Ultrasonografi apseyi saptayabilir ancak fluktuasyon yoksa cerrahi müdahale zorunlu değildir 10.
Yenidoğan mastiti geniş selülit, nekrotizan fasiit ve osteomiyelit ile komplike olabilir. Memenin gelecekteki gelişimini etkileyebilir, bu nedenle tedavi optimize edilmelidir ve bu durum, gelecekteki yenidoğan yaşamında uzun vadeli etkileri olabileceğinden, yeterince tedavi edilmelidir 2. Olgu farkedildikten 7 gün sonra hastaneye getirilmiş ve bu esnada geçen sürede memede süt var olduğu düşünülüp sıkılmıştır. Hassas memenin sıkılması tahrişe ve bakteri invazyonuna bulguların daha belirgin olmasına neden olmuştur. Görüntüleme sonrası hasta yenidoğan kliniğine yatırılarak intravenöz ampisilin ve gentamisin tedavisi başlandı. Tedavi bitiminde sorun izlenmedi.
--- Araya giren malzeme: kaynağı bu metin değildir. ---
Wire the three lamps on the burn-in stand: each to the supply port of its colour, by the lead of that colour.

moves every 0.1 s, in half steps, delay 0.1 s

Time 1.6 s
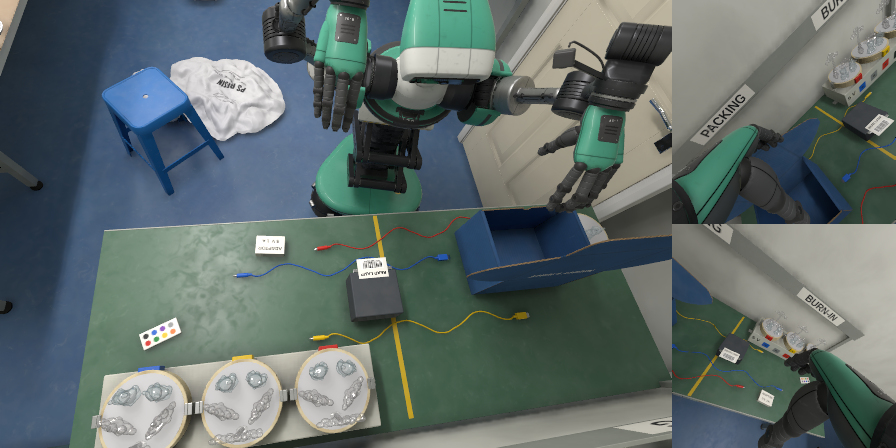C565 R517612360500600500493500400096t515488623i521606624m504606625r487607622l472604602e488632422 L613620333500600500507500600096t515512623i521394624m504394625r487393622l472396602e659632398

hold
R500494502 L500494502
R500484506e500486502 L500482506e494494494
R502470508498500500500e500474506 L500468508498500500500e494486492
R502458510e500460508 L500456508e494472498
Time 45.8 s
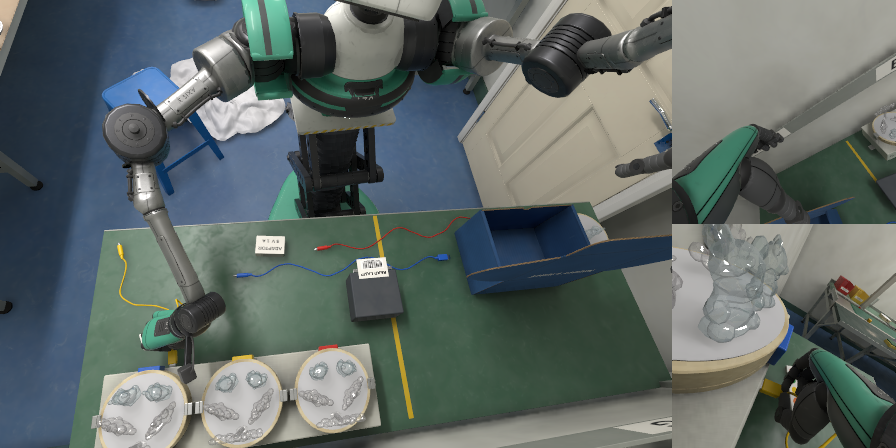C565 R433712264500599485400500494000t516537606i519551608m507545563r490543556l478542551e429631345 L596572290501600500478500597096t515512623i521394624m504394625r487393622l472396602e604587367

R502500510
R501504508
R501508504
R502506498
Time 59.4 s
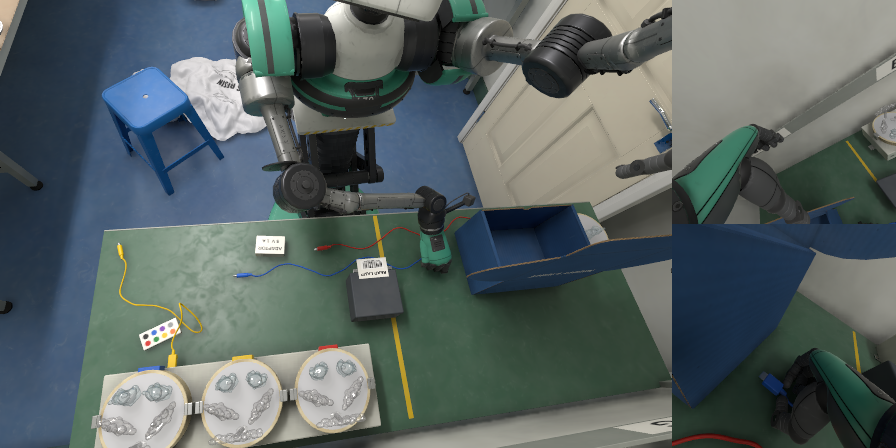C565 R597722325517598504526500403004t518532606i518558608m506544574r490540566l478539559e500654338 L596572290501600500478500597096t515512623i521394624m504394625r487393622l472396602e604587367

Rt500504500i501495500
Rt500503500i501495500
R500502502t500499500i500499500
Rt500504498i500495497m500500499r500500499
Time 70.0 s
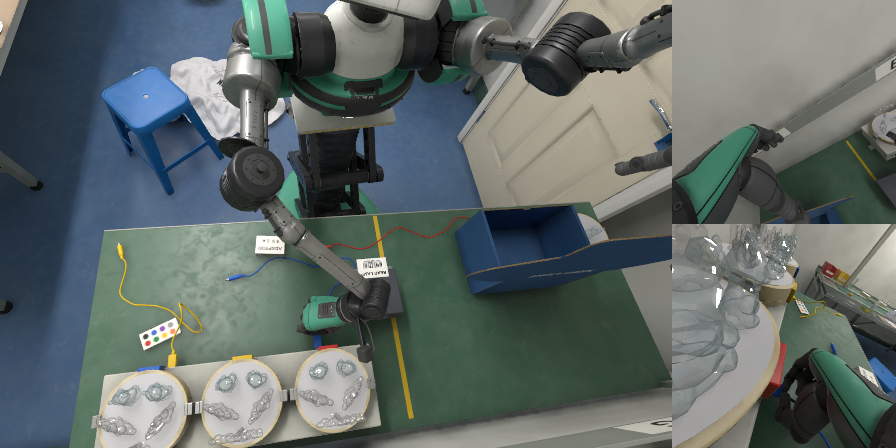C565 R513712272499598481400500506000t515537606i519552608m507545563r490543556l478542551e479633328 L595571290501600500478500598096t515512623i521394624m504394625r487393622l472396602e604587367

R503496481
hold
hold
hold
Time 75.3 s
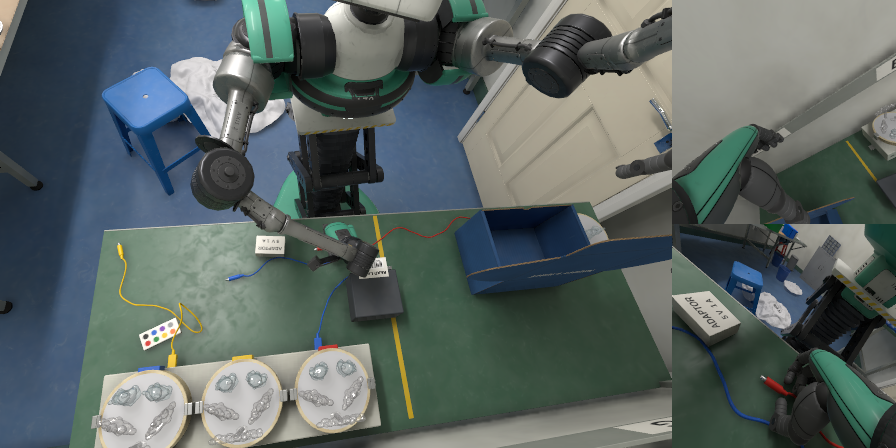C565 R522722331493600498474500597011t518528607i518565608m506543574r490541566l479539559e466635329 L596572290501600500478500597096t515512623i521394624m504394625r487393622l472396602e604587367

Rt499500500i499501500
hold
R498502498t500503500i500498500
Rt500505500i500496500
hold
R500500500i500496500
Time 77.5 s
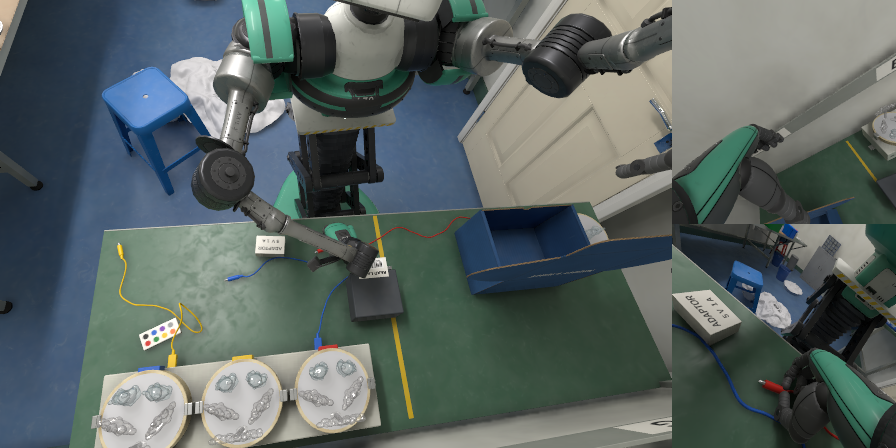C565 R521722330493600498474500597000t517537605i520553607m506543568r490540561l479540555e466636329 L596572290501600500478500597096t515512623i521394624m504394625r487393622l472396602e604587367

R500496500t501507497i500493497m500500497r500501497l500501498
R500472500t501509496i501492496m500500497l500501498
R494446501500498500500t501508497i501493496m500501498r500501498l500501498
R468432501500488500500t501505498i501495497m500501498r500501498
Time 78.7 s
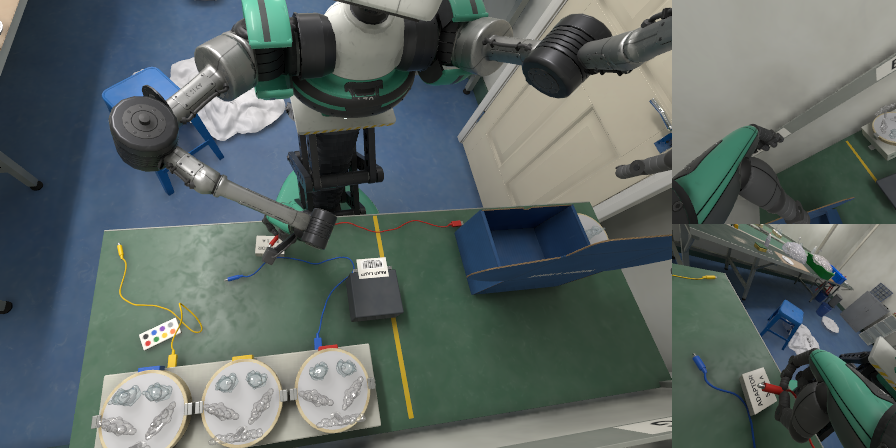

Sonuç olarak; neonatal mastit vakalarının önlenmesinde öncelikle ailelerin meme masajı ve diğer geleneksel tedavi yöntemlerinin uygulanmaması ve bu şikayetleri olanların doktora müracaat etmeleri konusunda bilgilendirilmesi gerekmektedir. Erken tedavi gelişecek komplikasyonların ve ileriki yaşlarda oluşacak kozmetik problemlerin önlenmesinde önem taşımaktadır.